Open chuckwondo opened 1 year ago
As an example of one of the files:
>>> import xarray as xr
>>> from datetime import date
>>> url_pattern = (
... "https://dap.ceda.ac.uk/neodc/esacci/land_surface_temperature/data/"
... "MULTISENSOR_IRCDR/L3S/0.01/v2.00/monthly/{time:%Y}/{time:%m}/"

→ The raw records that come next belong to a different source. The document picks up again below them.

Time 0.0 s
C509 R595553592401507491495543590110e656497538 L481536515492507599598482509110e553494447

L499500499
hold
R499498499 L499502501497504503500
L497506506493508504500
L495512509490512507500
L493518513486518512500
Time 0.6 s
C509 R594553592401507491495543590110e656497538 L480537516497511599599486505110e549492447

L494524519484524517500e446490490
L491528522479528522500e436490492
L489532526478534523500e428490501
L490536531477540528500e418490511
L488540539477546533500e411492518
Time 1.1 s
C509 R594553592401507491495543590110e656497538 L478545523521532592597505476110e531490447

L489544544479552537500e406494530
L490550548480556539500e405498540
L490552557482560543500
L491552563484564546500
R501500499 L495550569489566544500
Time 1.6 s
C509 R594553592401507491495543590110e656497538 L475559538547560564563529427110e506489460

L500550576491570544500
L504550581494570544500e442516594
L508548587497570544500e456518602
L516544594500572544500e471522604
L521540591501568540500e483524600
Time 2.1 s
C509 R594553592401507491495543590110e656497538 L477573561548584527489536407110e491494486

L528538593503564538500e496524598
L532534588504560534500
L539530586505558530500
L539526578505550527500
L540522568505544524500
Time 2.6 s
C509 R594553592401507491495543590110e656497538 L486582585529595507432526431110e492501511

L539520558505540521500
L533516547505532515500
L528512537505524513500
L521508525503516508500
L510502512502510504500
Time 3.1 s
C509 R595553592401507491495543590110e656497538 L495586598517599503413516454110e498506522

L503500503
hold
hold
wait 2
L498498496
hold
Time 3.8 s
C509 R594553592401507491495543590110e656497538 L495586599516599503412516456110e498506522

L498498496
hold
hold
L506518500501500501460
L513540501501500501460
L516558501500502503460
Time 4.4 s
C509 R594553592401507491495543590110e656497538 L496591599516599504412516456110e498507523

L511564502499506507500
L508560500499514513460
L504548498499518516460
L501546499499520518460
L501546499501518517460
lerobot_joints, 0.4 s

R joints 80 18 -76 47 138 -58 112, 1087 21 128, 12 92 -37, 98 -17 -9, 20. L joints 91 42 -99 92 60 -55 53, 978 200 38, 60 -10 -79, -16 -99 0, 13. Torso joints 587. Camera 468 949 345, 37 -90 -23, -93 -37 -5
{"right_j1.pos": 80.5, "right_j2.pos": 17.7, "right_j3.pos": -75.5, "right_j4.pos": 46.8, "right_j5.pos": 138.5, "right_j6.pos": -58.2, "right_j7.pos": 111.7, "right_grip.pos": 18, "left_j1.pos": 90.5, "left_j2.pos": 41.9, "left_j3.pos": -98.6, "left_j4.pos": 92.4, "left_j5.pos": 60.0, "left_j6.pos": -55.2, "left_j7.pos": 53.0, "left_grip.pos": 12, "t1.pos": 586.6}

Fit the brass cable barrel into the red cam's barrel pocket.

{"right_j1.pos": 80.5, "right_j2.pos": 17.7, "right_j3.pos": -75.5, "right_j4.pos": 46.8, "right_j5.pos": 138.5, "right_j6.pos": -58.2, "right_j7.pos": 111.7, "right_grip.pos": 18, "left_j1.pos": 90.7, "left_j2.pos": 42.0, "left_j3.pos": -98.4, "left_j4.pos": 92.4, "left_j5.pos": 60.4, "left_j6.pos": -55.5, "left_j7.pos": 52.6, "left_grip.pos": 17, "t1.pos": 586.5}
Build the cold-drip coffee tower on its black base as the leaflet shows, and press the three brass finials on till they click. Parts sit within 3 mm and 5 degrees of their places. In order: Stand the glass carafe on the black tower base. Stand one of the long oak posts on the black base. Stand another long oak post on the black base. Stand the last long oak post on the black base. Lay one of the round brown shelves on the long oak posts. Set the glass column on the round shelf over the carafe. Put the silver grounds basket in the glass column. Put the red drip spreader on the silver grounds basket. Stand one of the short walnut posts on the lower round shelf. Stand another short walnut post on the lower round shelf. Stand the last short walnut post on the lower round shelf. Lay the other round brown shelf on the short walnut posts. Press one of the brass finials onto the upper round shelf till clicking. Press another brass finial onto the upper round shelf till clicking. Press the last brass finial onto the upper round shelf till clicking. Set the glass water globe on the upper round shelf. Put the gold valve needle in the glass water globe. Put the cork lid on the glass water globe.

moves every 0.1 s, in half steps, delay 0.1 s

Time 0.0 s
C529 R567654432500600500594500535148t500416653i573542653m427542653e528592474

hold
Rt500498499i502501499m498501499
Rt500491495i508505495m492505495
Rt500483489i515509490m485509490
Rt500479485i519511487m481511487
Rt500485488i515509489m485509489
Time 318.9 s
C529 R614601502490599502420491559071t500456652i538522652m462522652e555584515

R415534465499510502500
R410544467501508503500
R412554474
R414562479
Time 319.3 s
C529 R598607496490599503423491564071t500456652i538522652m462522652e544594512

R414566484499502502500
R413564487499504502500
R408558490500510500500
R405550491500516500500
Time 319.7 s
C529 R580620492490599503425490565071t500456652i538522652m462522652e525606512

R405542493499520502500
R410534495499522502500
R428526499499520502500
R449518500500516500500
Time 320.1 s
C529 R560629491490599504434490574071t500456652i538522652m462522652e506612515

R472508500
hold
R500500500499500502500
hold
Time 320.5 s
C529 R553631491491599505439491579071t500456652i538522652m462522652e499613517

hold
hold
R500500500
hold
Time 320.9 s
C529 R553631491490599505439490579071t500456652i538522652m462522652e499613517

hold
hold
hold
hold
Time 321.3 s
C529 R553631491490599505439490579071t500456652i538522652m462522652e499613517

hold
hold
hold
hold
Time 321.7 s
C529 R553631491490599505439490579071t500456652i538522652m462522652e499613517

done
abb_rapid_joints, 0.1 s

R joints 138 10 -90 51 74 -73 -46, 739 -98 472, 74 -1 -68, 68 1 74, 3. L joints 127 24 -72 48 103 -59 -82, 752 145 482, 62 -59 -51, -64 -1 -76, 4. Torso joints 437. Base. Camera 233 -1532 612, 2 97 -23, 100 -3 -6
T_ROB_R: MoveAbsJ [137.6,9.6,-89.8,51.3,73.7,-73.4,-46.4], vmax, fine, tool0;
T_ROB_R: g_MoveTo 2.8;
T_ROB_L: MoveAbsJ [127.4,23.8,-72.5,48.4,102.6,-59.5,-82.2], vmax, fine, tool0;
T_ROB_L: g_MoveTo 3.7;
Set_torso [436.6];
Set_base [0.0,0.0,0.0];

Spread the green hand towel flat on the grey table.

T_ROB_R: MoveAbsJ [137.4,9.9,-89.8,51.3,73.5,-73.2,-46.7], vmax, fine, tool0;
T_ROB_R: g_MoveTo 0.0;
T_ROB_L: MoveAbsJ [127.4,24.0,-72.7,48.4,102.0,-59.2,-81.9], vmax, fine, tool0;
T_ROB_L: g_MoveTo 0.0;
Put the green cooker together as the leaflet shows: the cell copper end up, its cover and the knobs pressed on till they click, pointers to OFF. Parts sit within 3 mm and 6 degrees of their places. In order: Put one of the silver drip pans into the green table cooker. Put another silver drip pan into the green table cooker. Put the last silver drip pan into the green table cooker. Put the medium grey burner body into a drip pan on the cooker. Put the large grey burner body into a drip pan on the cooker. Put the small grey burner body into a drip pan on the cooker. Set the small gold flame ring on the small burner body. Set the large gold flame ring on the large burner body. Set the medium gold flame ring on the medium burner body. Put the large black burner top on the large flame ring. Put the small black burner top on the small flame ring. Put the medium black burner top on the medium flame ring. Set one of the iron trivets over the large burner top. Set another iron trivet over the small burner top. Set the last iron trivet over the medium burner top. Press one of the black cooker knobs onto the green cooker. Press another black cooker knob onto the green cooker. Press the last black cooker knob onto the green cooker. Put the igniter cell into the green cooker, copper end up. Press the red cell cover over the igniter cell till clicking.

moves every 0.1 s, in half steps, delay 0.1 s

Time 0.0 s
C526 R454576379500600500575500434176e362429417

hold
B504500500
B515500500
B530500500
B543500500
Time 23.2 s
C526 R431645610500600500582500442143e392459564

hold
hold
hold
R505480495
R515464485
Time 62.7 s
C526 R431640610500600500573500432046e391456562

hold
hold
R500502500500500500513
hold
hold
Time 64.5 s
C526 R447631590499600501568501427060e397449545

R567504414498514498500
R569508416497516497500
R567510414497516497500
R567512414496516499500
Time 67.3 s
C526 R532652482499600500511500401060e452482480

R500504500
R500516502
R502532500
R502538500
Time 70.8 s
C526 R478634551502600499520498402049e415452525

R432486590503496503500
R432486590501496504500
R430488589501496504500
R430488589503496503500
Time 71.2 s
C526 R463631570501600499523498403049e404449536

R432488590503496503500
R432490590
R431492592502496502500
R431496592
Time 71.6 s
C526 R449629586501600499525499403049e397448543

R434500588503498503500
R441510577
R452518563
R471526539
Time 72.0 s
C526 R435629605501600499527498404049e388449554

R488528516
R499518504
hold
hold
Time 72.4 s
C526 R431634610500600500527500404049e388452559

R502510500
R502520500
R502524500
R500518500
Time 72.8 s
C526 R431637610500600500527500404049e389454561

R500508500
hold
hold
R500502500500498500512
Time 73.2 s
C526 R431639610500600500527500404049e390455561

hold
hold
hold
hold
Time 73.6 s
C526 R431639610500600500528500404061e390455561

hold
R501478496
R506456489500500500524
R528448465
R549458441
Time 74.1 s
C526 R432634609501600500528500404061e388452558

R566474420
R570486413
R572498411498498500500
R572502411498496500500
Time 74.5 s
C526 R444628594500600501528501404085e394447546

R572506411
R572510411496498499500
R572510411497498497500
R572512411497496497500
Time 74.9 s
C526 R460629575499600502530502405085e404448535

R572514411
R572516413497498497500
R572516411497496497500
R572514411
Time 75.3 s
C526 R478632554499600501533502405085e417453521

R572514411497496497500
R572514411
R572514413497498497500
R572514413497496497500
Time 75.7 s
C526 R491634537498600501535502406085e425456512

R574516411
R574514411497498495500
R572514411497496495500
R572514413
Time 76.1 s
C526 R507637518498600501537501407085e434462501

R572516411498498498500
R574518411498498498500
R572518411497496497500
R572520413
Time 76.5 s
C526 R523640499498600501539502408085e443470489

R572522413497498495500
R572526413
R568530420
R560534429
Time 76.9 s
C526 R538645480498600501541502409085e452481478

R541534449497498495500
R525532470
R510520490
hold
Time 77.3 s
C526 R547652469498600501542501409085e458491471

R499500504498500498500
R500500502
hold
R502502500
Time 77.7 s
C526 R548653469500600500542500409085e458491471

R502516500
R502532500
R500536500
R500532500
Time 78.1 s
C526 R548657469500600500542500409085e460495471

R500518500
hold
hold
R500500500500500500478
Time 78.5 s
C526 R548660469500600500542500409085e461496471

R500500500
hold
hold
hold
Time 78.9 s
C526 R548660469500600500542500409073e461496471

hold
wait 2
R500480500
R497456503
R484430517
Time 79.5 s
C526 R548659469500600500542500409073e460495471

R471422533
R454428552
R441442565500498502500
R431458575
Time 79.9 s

... "ESACCI-LST-L3S-LST-IRCDR_-0.01deg_1MONTHLY_DAY-{time:%Y%m}01000000-fv2.00.nc"
... )
>>> url = url_pattern.format(time=date(1995, 8, 1))
>>> url
'https://dap.ceda.ac.uk/neodc/esacci/land_surface_temperature/data/MULTISENSOR_IRCDR/L3S/0.01/v2.00/monthly/1995/08/ESACCI-LST-L3S-LST-IRCDR_-0.01deg_1MONTHLY_DAY-19950801000000-fv2.00.nc'
>>> ds = xr.open_dataset(f"{url}#mode=bytes", chunks="auto")
>>> ds
<xarray.Dataset>
Dimensions: (time: 1, lat: 18000, lon: 36000, length_scale: 1,
channel: 2)
Coordinates:
* time (time) datetime64[ns] 1995-08-01
* lat (lat) float32 -90.0 -89.99 -89.98 ... 89.97 89.98 89.99
* lon (lon) float32 -180.0 -180.0 -180.0 ... 180.0 180.0 180.0
* channel (channel) float32 11.0 12.0
Dimensions without coordinates: length_scale
Data variables: (12/14)
dtime (time, lat, lon) timedelta64[ns] dask.array<chunksize=(1, 2895, 5794), meta=np.ndarray>
satze (time, lat, lon) float32 dask.array<chunksize=(1, 4094, 8195), meta=np.ndarray>
sataz (time, lat, lon) float32 dask.array<chunksize=(1, 4094, 8195), meta=np.ndarray>
solze (time, lat, lon) float32 dask.array<chunksize=(1, 4094, 8195), meta=np.ndarray>
solaz (time, lat, lon) float32 dask.array<chunksize=(1, 4094, 8195), meta=np.ndarray>
lst (time, lat, lon) float32 dask.array<chunksize=(1, 4094, 8195), meta=np.ndarray>
... ...
lst_unc_loc_atm (time, lat, lon) float32 dask.array<chunksize=(1, 4094, 8195), meta=np.ndarray>
lst_unc_loc_sfc (time, lat, lon) float32 dask.array<chunksize=(1, 4094, 8195), meta=np.ndarray>
lst_unc_sys (length_scale) float32 dask.array<chunksize=(1,), meta=np.ndarray>
lcc (time, lat, lon) float32 dask.array<chunksize=(1, 4094, 8195), meta=np.ndarray>
n (time, lat, lon) float32 dask.array<chunksize=(1, 4094, 8195), meta=np.ndarray>
lst_unc_loc_cor (time, lat, lon) float32 dask.array<chunksize=(1, 4094, 8195), meta=np.ndarray>
Attributes: (12/41)
source: ESA LST CCI IRCDR L3S V2.00
title: ESA LST CCI land surface temperature time ser...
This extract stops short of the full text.